Another study used a more conventional noninvasive measurement with transthoracic echocardiography to determine whether PLR could predict fluid responsiveness in hemodynamically unstable patients. In this study, a PLR-induced increase in stroke volume greater than or equal to 12.5% predicted an increase in stroke volume by greater than or equal to 15% after fluid administration with specificity 100% and sensitivity 77%.38 This study included patients on mechanical ventilation with active inspiration, patients without mechanical support, and patients with atrial fibrillation, enabling better generalization of results than previous studies.39

Bioreactance Technology

Cardiac output measurement using bioreactance technology is an alternative noninvasive method to measure cardiac output using only four surface electrodes. This technology is based on an analysis of relative phase shifts of an oscillating current that occurs when the current traverses the thoracic cavity. The bioreactance device (NICOM, Cheetah Medical, Tel Aviv, Israel) is comprised of a high frequency (75 kHz) sine wave generator and four dual electrode stickers that are used to establish electrical contact with the body. The cardiac output measured by bioreactance correlates well with values measured by thermodilution and pulse contour analysis.40 Performing PLR and determining its response using a bioreactance machine may be appropriate in the ED, in the ward, or at the initial presentation to the ICU because it is noninvasive and less labor intensive than other methods.

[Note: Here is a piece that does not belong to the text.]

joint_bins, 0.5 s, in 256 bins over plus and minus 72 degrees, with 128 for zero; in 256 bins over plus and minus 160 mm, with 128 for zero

In postoperative cardiac surgery patients, PLR-induced changes in cardiac output measured by bioreactance had sensitivity 88% and specificity 100%.40 In hemodynamically unstable patients, the results were more encouraging with a sensitivity of 94% and a specificity of 100% in predicting fluid responsiveness (defined as greater than10% increase in stroke volume index).41 However, in a group of critically ill patients (83% septic, 10% hypovolemic, and 7% cardiogenic), bioreactance coupled with PLR was unable to measure cardiac index compared with transpulmonary thermodilution, and bioreactance failed to predict fluid responsiveness.42 More research on bioreactance technology is needed, and its noninvasive evaluation of critically ill patients who need cardiac output monitoring and fluid therapy.

Conclusion

There are many tools available to estimate the volume status and fluid responsiveness of the critically ill patient. One of these tools, CVP measurement, must be used cautiously as an assessment of fluid responsiveness. It is important to understand the limitations of this technology. While other more advanced tools, such as ultrasonography to measure the IVC at the bedside and assess IVC variation or TEE to assess LV diastolic size and contractility during fluid resuscitation, may provide a better diagnostic picture, these tools/devices are not always available at most community hospitals.

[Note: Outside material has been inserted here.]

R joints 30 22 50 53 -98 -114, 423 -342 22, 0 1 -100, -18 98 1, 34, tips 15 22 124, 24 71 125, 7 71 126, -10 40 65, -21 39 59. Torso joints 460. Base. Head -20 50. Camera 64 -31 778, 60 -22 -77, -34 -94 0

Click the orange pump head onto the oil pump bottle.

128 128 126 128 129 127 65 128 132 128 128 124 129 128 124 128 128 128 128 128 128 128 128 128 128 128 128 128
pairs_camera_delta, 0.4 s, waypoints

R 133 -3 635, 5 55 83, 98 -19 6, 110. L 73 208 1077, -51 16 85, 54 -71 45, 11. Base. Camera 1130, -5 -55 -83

The authors do not recommend placing a CVC simply to measure CVP; however, when a CVC or peripherally inserted central catheter is medically needed for treatment, the catheter can be used to trend CVP since the value of CVP is greatest as a trend to guide resuscitation. Other minimally invasive and noninvasive diagnostic tools currently are available, such as bedside ultrasound, and enable clinicians to assess volume responsiveness using dynamic procedures that challenge the Frank-Starling curve.4 These technologies have a useful place in resuscitation but each has its own limitations. With an understanding of the tools available, with their strengths and limitations, physicians can better individualize intravascular volume resuscitation.